La sentenza di secondo grado è stata impugnata in Cassazione sulla base di diversi motivi, tra i quali assumono centrale rilievo:
- l’omesso esame di fatti decisivi per la decisione, rappresentati dall’erogazione di un prestito, con il contestuale obbligo di rilascio di una procura speciale a vendere, con mandato irrevocabile, in favore del creditore, per l’ipotesi di inadempimento al rientro del prestito;
- falsa applicazione dell’art. 2744 c.c. e di diverse altre disposizioni di legge per non avere la Corte di Appello ritenuto integrata la fattispecie di patto commissorio.
La sentenza della Cassazione
La Corte di Cassazione ha accolto i precitati motivi di ricorso per le seguenti ragioni.
Con riferimento alla prova del prestito con contestuale rilascio di procura speciale a vendere a garanzia dello stesso, i giudici di legittimità hanno ritenuto che la Corte di Appello non avrebbe esaminato i fatti di carattere decisivo per la decisione risultanti dai documenti di causa, da cui emergeva l’esistenza di un credito ed il contestuale conferimento della procura a garanzia del suo eventuale inadempimento.
Per quanto attiene, invece, all’interpretazione ed applicazione dell’art. 2744 c.c., la Cassazione afferma che esso debba essere interpretato in modo funzionale, così che il divieto colpisca non solo il patto descritto dalla norma, ma qualunque tipo di accordo che realizzi l’intento vietato dall’ordinamento giuridico, ossia l’illecita coercizione del debitore a sottostare alla volontà del creditore, accettando preventivamente il trasferimento di un bene di cui è titolare quale conseguenza ed a garanzia di un proprio debito.

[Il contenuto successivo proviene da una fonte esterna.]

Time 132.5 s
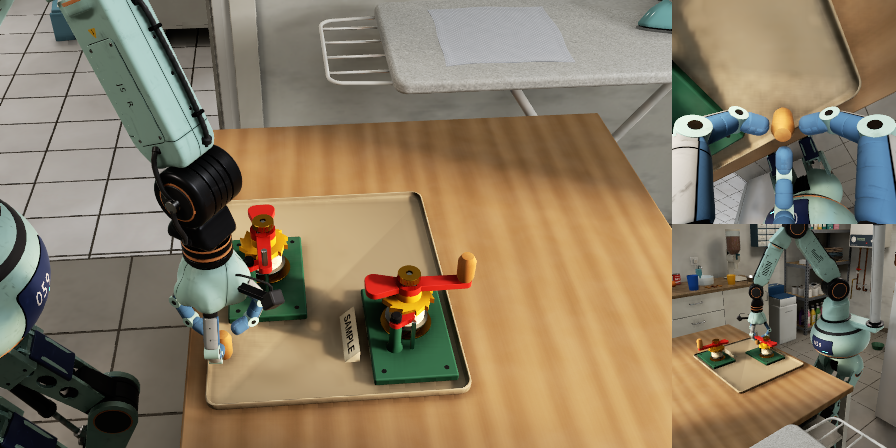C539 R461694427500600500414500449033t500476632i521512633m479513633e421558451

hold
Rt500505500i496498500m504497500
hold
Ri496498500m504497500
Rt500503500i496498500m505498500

Ciò comporta che le operazioni complesse articolate in più atti giuridici tra loro connessi devono considerarsi nel loro complesso ed in relazione alla loro finalità e non in modo parcellizzato, allo scopo di comprendere se tendano a violare il divieto di patto commissorio.
Precisa, inoltre la Cassazione che “il patto commissorio, vietato dall’art. 2744 c.c., è configurabile quando il debitore sia costretto al trasferimento di un bene, a tacitazione dell’obbligazione, mentre l’integrazione del patto è esclusa solo ove tale trasferimento sia frutto di una scelta, come nel caso in cui venga liberamente concordato quale datio in solutum ex art. 1197 c.c., ovvero esprima esercizio di una facoltà che si sia riservata all’atto della costituzione dell’obbligazione medesima ex art. 1286 c.c.”.
In considerazione del ragionamento sopra sintetizzato, la Suprema Corte esprime il seguente principio di diritto:
“In materia di patto commissorio, l’art. 2744 c.c. deve essere interpretato in maniera funzionale, sicché, in forza della sua previsione, risulta colpito da nullità non solo il “patto” ivi descritto, ma qualunque tipo di convenzione, quale ne sia il contenuto, che venga impiegato per conseguire il risultato concreto, vietato dall’ordinamento giuridico, dell’illecita coercizione del debitore a sottostare alla volontà del creditore, accettando preventivamente il trasferimento della proprietà di un suo bene quale conseguenza della mancata estinzione di un suo debito”.
In conclusione, la Suprema Corte cassa con rinvio la sentenza impugnata affinché la Corte di Appello, in diversa composizione, rivaluti la causa alla luce dei principi espressi.